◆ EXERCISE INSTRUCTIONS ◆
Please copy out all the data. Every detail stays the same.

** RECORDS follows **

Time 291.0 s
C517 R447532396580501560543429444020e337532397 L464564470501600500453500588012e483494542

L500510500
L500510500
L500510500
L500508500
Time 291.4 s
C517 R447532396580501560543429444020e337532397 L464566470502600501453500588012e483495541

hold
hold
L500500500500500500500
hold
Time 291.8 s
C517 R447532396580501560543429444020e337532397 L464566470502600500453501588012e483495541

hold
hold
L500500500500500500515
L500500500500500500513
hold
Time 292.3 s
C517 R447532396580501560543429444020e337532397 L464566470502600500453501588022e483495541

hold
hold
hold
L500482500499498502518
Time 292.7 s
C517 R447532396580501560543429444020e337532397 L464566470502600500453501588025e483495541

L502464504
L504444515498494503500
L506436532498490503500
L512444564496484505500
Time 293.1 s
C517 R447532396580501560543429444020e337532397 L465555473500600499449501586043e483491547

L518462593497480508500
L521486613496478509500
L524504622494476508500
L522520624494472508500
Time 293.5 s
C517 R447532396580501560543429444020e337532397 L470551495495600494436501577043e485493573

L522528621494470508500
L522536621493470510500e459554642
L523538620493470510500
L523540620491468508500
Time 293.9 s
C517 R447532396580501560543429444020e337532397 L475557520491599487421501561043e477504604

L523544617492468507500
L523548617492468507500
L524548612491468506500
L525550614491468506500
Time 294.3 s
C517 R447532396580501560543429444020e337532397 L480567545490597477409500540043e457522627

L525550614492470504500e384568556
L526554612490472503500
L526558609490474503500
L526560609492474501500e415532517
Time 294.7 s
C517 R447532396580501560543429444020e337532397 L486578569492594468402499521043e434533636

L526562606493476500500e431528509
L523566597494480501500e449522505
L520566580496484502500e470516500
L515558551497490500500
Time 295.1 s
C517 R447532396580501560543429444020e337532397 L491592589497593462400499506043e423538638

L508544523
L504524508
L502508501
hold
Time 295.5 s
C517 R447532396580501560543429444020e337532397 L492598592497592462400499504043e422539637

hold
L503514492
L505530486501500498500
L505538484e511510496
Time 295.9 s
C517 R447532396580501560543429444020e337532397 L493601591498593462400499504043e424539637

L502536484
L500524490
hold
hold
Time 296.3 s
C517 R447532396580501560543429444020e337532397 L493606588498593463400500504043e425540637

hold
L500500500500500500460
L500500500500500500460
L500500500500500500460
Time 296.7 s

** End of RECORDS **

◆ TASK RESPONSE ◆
Time 291.0 s
C517 R447532396580501560543429444020e337532397 L464564470501600500453500588012e483494542

L500510500
L500510500
L500510500
L500508500
Time 291.4 s
C517 R447532396580501560543429444020e337532397 L464566470502600501453500588012e483495541

hold
hold
L500500500500500500500
hold
Time 291.8 s
C517 R447532396580501560543429444020e337532397 L464566470502600500453501588012e483495541

hold
hold
L500500500500500500515
L500500500500500500513
hold
Time 292.3 s
C517 R447532396580501560543429444020e337532397 L464566470502600500453501588022e483495541

hold
hold
hold
L500482500499498502518
Time 292.7 s
C517 R447532396580501560543429444020e337532397 L464566470502600500453501588025e483495541

L502464504
L504444515498494503500
L506436532498490503500
L512444564496484505500
Time 293.1 s
C517 R447532396580501560543429444020e337532397 L465555473500600499449501586043e483491547

L518462593497480508500
L521486613496478509500
L524504622494476508500
L522520624494472508500
Time 293.5 s
C517 R447532396580501560543429444020e337532397 L470551495495600494436501577043e485493573

L522528621494470508500
L522536621493470510500e459554642
L523538620493470510500
L523540620491468508500
Time 293.9 s
C517 R447532396580501560543429444020e337532397 L475557520491599487421501561043e477504604

L523544617492468507500
L523548617492468507500
L524548612491468506500
L525550614491468506500
Time 294.3 s
C517 R447532396580501560543429444020e337532397 L480567545490597477409500540043e457522627

L525550614492470504500e384568556
L526554612490472503500
L526558609490474503500
L526560609492474501500e415532517
Time 294.7 s
C517 R447532396580501560543429444020e337532397 L486578569492594468402499521043e434533636

L526562606493476500500e431528509
L523566597494480501500e449522505
L520566580496484502500e470516500
L515558551497490500500
Time 295.1 s
C517 R447532396580501560543429444020e337532397 L491592589497593462400499506043e423538638

L508544523
L504524508
L502508501
hold
Time 295.5 s
C517 R447532396580501560543429444020e337532397 L492598592497592462400499504043e422539637

hold
L503514492
L505530486501500498500
L505538484e511510496
Time 295.9 s
C517 R447532396580501560543429444020e337532397 L493601591498593462400499504043e424539637

L502536484
L500524490
hold
hold
Time 296.3 s
C517 R447532396580501560543429444020e337532397 L493606588498593463400500504043e425540637

hold
L500500500500500500460
L500500500500500500460
L500500500500500500460
Time 296.7 s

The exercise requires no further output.